Since the EPO test was first proven effective in 2000, a number of products have been developed to mask the presence of EPO, through seemingly expanding the plasma level in the blood. Plasma expanders, as they are known, represent a further testing target in EPO usage.
EPO has become a focal point in several investigations into illegal blood doping. There has been a number of high-profile investigations regarding prominent international cyclists, including Tyler Hamilton and Lance Armstrong. Three Olympic cross-country skiers from Finland tested positive for a variant of EPO, darbepoetin, at the 2002 Winter Olympics. Testing is carried out on one of two reasons: to determine whether EPO is present in the urine of the athlete, or to measure the level of hemoglobin (red blood cell protein) in the blood in an effort to assess whether the level is within normal ranges. Current EPO testing is not susceptible to either masking techniques or false/positive results.

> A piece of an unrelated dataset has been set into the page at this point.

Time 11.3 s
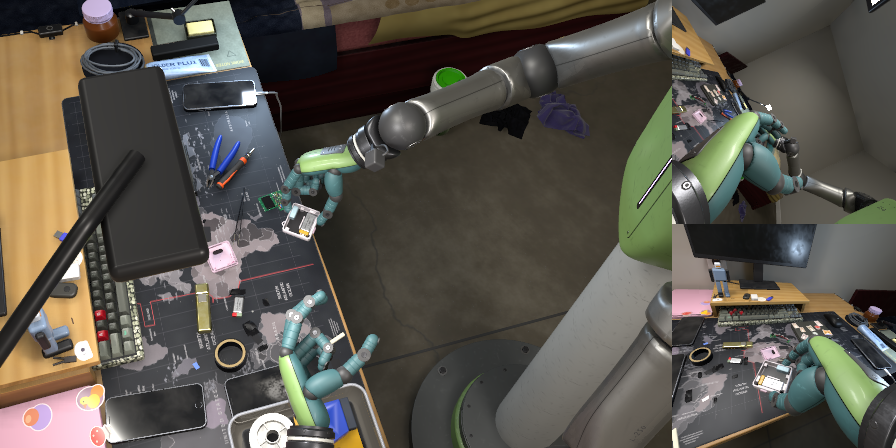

One variation on the use of EPO was a scheme disclosed during the 2002 Tour de France competition by Spanish cyclist Jesús Manzano. Manzano alleged that he was approached by his team to use the blood of a relative who had taken EPO, and thus Manzano himself obtain the benefit of red cell-enriched blood without risking a positive test for the hormone itself.
Blood doping and EPO usage represent an attitudinal shift in sport ethics that has coincided with the creation of WADA and with the heightened interest in the illegal use of all forms of performance-enhancing substances. From the accomplishments of Lasse Viren in 1972 and 1976, the general societal view of cheating in athletics has become broader and less tolerant. Blood doping is a less dramatic, and arguably more natural, performance enhancement than using anabolic steroids; both are now clearly perceived as violations of the spirit of what athletic competition must be.